Surrounded by 20,000 Texans cheering and chanting, “The Wall. The Wall. You Built the Wall. Such a wonderful Wall. The Emperor’s Wall.”

And Nancy of Pelosi quieted the crowd. “I thank the Emperor from the bottom of my heart, because he has built us a wonderful wall of shiny steel. As he promised, this is not a medieval wall. This is a smart wall with see-through visibility and cutting-edge technology.”

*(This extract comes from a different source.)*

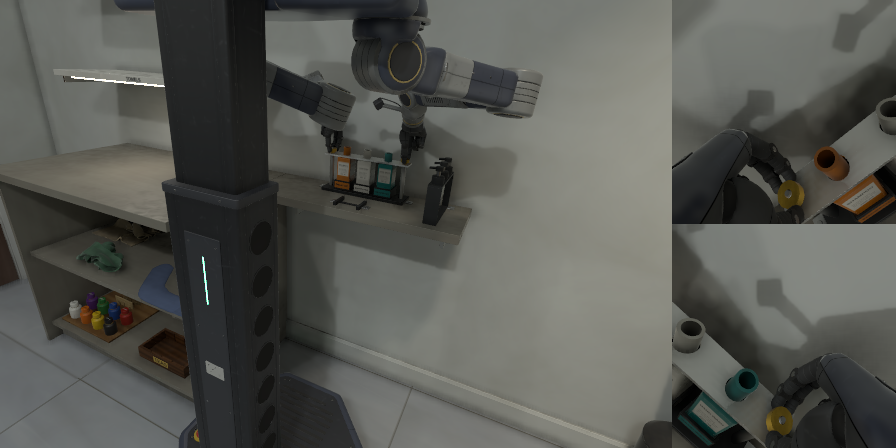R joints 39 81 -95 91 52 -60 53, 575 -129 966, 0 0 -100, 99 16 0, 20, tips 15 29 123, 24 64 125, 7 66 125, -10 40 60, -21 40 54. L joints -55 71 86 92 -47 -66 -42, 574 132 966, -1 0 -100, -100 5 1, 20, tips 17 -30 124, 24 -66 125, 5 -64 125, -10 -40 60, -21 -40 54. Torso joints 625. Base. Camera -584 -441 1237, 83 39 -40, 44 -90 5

The Santa Ana National Wildlife Refuge in Hidalgo County, Texas. Photo courtesy U.S. Fish and Wildlife Service

And as she raised her right arm, 20,000 Texans chanted: “The Wall. The Wall. You Built Us the Wall. Such a wonderful Wall. The Emperor’s New Wall.”

And in his mind, the Emperor saw his beautiful wall. And he smiled to the crowd. And he waved to the crowd. And as Nancy of Pelosi raised her left arm, 20,000 Texans chanted: “The Wall. The Wall. You Built Us the Wall. Such a wonderful Wall. The Emperor’s New Wall.”

And as he and Mevanka flew the Royal Jet back to the Royal House of White, the Emperor called his new Chief Counselor, Mulvaney the Mike and ordered him to reopen the House of the Commonfolk. The Emperor called the Royal Chef and told him to prepare a great big batch of Cream of Magic Mushroom Soup. He turned to Mevanka and said “The Wall is a wonderful wall.” Then fell into a deep and restful sleep, lost in a lovely dreamland, his new, steel-slat wall reflecting colors uncommonly fine.

And from that day forward, everyone in the land was taught that the Emperor’s New Wall was a wonderful wall.